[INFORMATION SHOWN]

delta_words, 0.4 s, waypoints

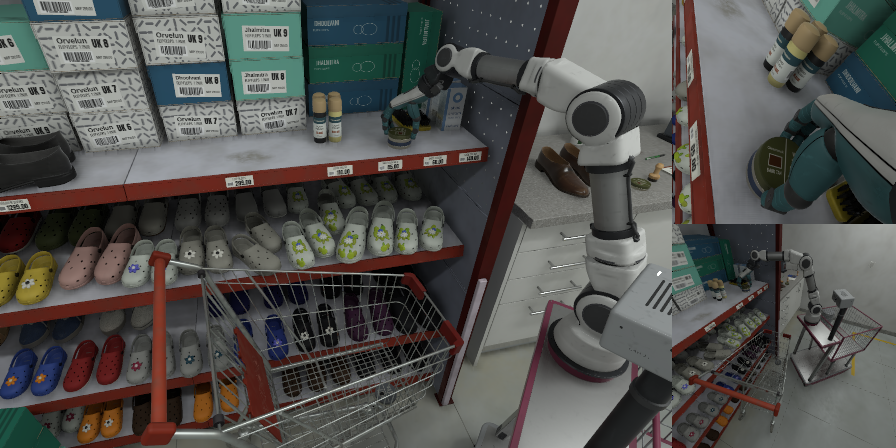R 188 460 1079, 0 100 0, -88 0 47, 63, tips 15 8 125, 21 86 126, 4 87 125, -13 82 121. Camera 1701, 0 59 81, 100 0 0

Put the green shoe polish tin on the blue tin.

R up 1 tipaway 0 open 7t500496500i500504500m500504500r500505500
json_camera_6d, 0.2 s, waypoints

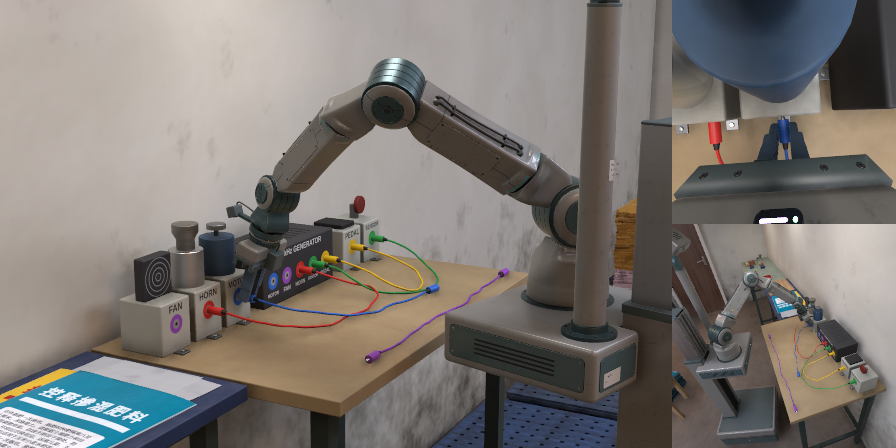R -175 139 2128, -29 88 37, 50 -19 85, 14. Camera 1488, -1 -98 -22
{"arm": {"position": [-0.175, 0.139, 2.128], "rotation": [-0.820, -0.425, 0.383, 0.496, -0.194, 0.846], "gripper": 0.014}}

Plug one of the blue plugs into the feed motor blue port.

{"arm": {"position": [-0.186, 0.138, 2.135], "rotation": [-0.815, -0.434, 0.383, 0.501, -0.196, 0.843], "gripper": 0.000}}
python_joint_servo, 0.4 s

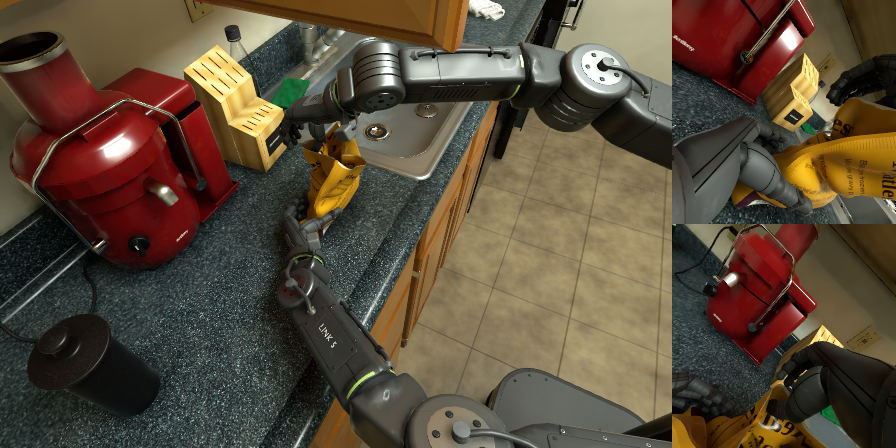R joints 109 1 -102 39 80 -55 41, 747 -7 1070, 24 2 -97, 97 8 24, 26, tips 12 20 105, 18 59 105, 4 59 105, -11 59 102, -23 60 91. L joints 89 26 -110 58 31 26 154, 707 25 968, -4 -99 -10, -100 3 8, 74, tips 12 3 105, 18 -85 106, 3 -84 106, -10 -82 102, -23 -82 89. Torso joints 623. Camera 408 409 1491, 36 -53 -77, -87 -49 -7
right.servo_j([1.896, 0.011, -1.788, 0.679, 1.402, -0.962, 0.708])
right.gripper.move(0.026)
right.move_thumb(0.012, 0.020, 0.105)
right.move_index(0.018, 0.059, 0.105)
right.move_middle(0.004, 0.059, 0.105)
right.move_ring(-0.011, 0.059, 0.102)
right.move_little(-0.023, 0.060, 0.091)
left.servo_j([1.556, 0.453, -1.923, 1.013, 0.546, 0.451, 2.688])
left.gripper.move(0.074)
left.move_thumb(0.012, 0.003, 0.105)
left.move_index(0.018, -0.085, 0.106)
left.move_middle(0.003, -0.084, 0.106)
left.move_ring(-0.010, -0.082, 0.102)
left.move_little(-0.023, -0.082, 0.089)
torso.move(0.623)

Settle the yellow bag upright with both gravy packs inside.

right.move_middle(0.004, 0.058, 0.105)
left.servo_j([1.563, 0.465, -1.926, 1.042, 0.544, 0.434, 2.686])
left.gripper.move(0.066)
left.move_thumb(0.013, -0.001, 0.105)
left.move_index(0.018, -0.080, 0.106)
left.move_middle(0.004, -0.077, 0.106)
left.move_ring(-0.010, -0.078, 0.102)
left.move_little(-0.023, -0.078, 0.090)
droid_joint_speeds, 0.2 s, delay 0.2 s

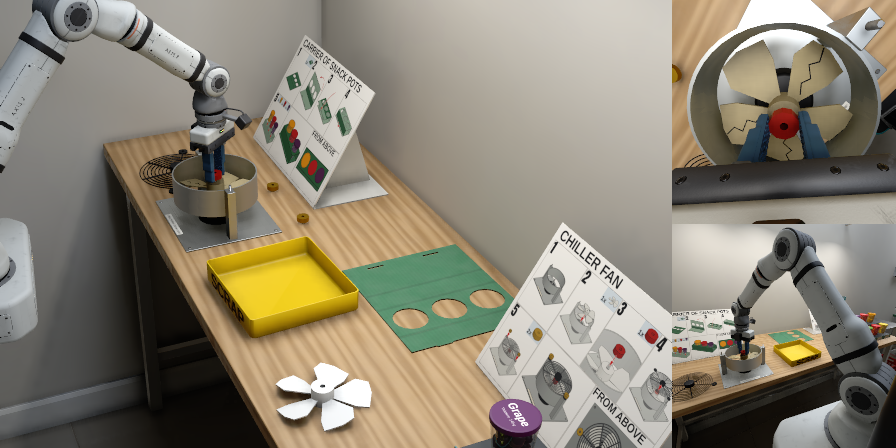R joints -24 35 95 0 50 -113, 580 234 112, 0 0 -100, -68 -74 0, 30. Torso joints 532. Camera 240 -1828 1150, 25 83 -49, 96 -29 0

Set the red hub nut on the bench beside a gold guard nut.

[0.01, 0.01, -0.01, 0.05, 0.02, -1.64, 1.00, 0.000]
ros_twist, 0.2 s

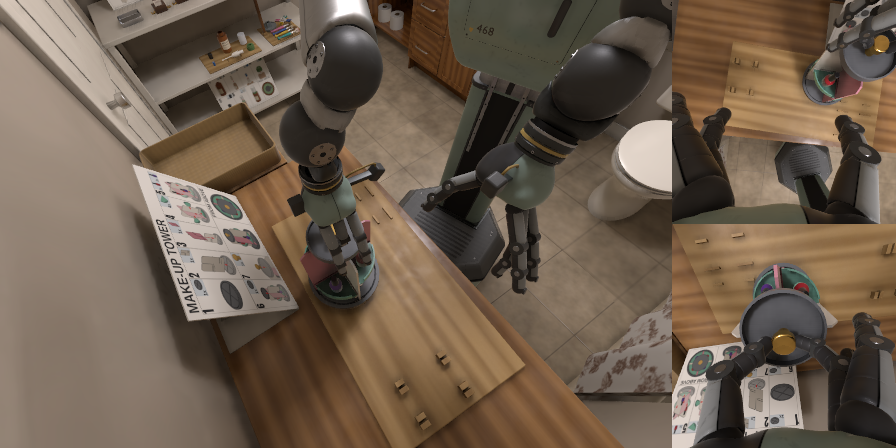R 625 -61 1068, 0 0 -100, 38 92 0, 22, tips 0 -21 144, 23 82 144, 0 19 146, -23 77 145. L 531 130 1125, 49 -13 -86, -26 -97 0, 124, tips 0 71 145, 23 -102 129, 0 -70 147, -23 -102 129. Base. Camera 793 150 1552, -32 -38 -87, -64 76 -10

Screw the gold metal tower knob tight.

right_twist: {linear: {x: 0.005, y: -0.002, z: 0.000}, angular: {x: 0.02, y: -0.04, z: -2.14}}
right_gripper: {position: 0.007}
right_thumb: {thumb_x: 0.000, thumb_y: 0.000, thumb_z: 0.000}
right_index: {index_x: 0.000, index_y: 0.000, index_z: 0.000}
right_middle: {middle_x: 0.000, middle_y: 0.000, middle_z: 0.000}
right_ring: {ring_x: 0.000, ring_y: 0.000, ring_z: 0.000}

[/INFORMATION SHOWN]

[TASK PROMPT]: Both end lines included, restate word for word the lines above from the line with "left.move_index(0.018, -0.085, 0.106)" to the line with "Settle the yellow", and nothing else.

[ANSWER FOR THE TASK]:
left.move_index(0.018, -0.085, 0.106)
left.move_middle(0.003, -0.084, 0.106)
left.move_ring(-0.010, -0.082, 0.102)
left.move_little(-0.023, -0.082, 0.089)
torso.move(0.623)

Settle the yellow bag upright with both gravy packs inside.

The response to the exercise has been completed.